The thing is running local LLMs will give some kind of reliability and fixed expectations that saves a lot of time - yeah sure Claude might be fantastic one day, but what do I do when the same workload churns out shit the next and I am halfway thru updating and referencing a 500 document set?

Better the devil you know and all that.

chaosprint 8 hours ago||
I bought a Claude membership a few days ago. I asked him to fix a React issue—a very simple UI modification with almost no logic. He still failed to understand it. And after three attempts, the 5-hour limit was reached. This was a disaster. I had to immediately buy a CodeX membership and also tried Image2. I won't give Claude another chance.
jryio 8 hours ago|
I find it strange that you've anthropomorphized Claude but not ChatGPT seemingly based on one having a human name and the other not
duxup 10 hours ago|
I’ve definitely encountered a drop in Claude quality.

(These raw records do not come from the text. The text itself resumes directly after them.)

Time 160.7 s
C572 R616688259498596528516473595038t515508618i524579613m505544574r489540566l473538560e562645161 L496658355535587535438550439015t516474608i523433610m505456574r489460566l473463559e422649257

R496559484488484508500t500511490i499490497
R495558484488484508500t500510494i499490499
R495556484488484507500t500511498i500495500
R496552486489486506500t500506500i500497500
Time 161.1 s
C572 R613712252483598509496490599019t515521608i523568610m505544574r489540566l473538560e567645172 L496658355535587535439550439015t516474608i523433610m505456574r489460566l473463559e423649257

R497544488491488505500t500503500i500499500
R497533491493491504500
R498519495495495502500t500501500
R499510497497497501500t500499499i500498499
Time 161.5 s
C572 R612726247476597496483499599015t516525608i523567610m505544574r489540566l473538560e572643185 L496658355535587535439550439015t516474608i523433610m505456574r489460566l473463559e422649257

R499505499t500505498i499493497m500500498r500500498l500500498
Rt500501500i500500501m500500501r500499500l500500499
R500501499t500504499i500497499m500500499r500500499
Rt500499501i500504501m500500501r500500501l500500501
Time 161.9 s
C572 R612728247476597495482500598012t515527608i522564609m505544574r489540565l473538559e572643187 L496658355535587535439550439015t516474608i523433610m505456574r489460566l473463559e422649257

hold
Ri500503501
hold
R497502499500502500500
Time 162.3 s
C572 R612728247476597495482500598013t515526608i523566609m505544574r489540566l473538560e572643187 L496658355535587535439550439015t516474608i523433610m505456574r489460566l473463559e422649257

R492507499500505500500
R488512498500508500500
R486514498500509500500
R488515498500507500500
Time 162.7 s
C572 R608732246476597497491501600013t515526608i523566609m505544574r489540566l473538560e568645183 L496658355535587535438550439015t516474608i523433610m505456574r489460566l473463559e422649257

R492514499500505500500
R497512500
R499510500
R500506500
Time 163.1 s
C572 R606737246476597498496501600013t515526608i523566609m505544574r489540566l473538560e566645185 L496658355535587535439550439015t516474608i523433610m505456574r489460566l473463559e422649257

Even a simple prompt focused on two files I told Claude to do a thing to file A and not change file B (we were using it as a reference).

Claude’s plan was to not touch file B.

First thing it did was alter file B. Astonishing simple task and total failure.

It was all of one prompt, simple task, it failed outright.

I also had it declare that some function did not have a default value and then explain what the fun does and how it defaults to a specific value….

Fundamentally absurd failures that have seriously impacted my level of trust with Claude.